Interior of Battle of Aughrim Interpretive Centre, co. Galway.
Today, the battlefield is marked by a series of signs, showing the various points of the battle as well as a memorial cross in the village. There is also an interpretive centre that has displays of weapons from the battle, a short video presentation on the battle as well as a diorama of the battlefield. (Alas, the video wasn’t working when I visited last week, but among the displays is a set of vestments presented to the village church by Napoleon III). That the battle is commemorated at all in the village is due to the tireless work of Martin Joyce, a local teacher whose research led him to create a small museum in his school and later to campaign for a more formal memorial on the battle field. Sadly, he passed away in 1991 just as his campaign was bearing fruit.
This year, the Aughrim summer school (held in the village and also in Ballinasloe) will hear contributions from Alex Maskey, Roy Garland and Oliver Gibson, (Republican and Unionist politicians respectively). On the Sunday (the day that I will attend), there will be a church service followed a walk around the battlefield.
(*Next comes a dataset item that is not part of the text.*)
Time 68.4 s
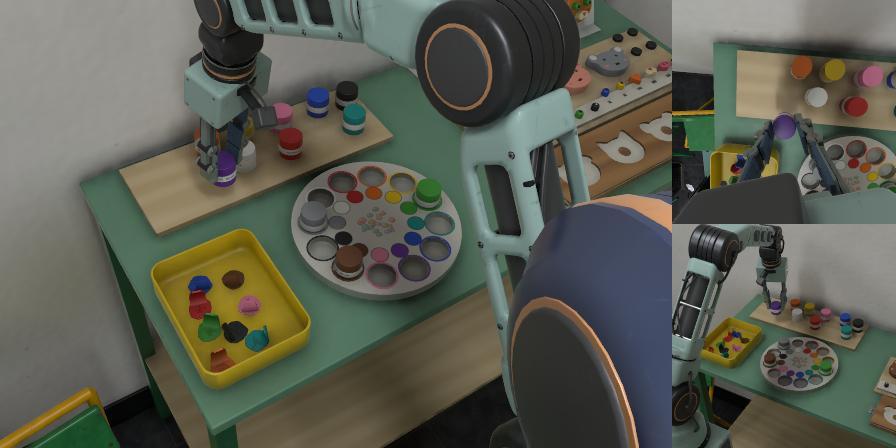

To add a bit of colour, the local hunt are going to ride around the battlefield – they are also going to recreate the charges by the cavalry (I think it’s just an excuse to go hell for leather through the meadows) – as long as they don’t mistake the rest of us for infantry…If you want to attend the whole thing, it’ll cost you 130 euro (if I was going to spend that sort of money in Ballinasloe, I’d expect to come home with a horse) but a one-day ticket is only 30 euro.
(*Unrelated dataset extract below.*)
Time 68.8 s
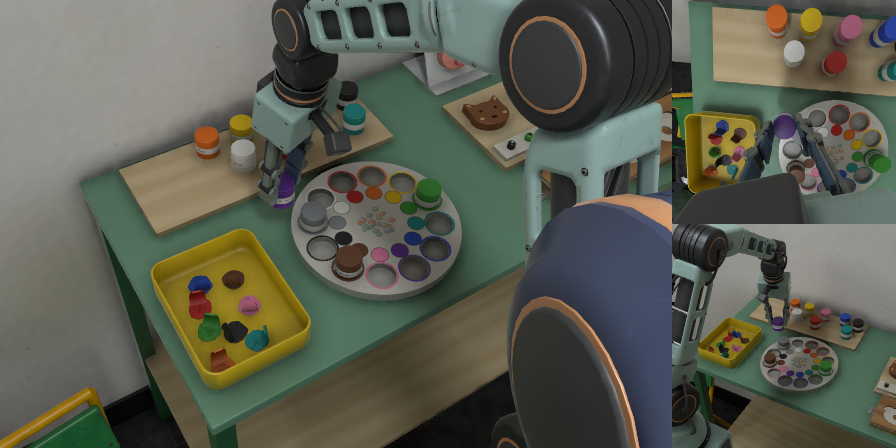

It’s a pity that the commemoration doesn’t receive more prominence in this country; not just to acknowledge the huge number of deaths but also to underline the dramatic impact of the battle on subsequent Irish history. It’s also a pity that, when the Irish government were dragging their European colleagues all around the country during the European presidency, that they didn’t pause briefly in Aughrim on their way down to Galway. In a field where the question of European integration was settled with pike, sword and bayonet, it might have focused some minds for the negotiation ahead. It might also have reminded them how far we’ve come.
Sources for this post include Kevin Haddick-Flynn’s “Orangeism: The Making of a Tradition”, a fine and colourful history of the Orange order, Seán Spellissey’s History of Galway, the Encyclopaedia of Ireland, plus my own visit to the battlefield. I’ll post a follow-up post next week after the Summer School finishes.
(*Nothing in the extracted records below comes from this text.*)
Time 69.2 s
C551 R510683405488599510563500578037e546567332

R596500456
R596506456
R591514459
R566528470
Posted by Monasette at July 7, 2004 11:59 PMI very much appreciate the account of the battle of Aughrim. My family is from Coxtown which is but a few miles from it all. I hope to visit the site when next in Ireland.
Posted by: Louis Mahern at July 8, 2004 05:35 PMThanks for the history lesson. Very well stated.
Posted by: P. Brady at July 9, 2004 06:23 PMJust to thank Julie Whitefield in the Interpretation Centre for a very informative talk when I was in Aughrim researching the story of the Byerley Turk, (horse) a little earlier this month. The information she gave was most useful. There was some other information she revealed about a farrier forebear, working as chirurgeon at the time, whom I would be grateful to find out more about,if she might be willing to drop me a line please.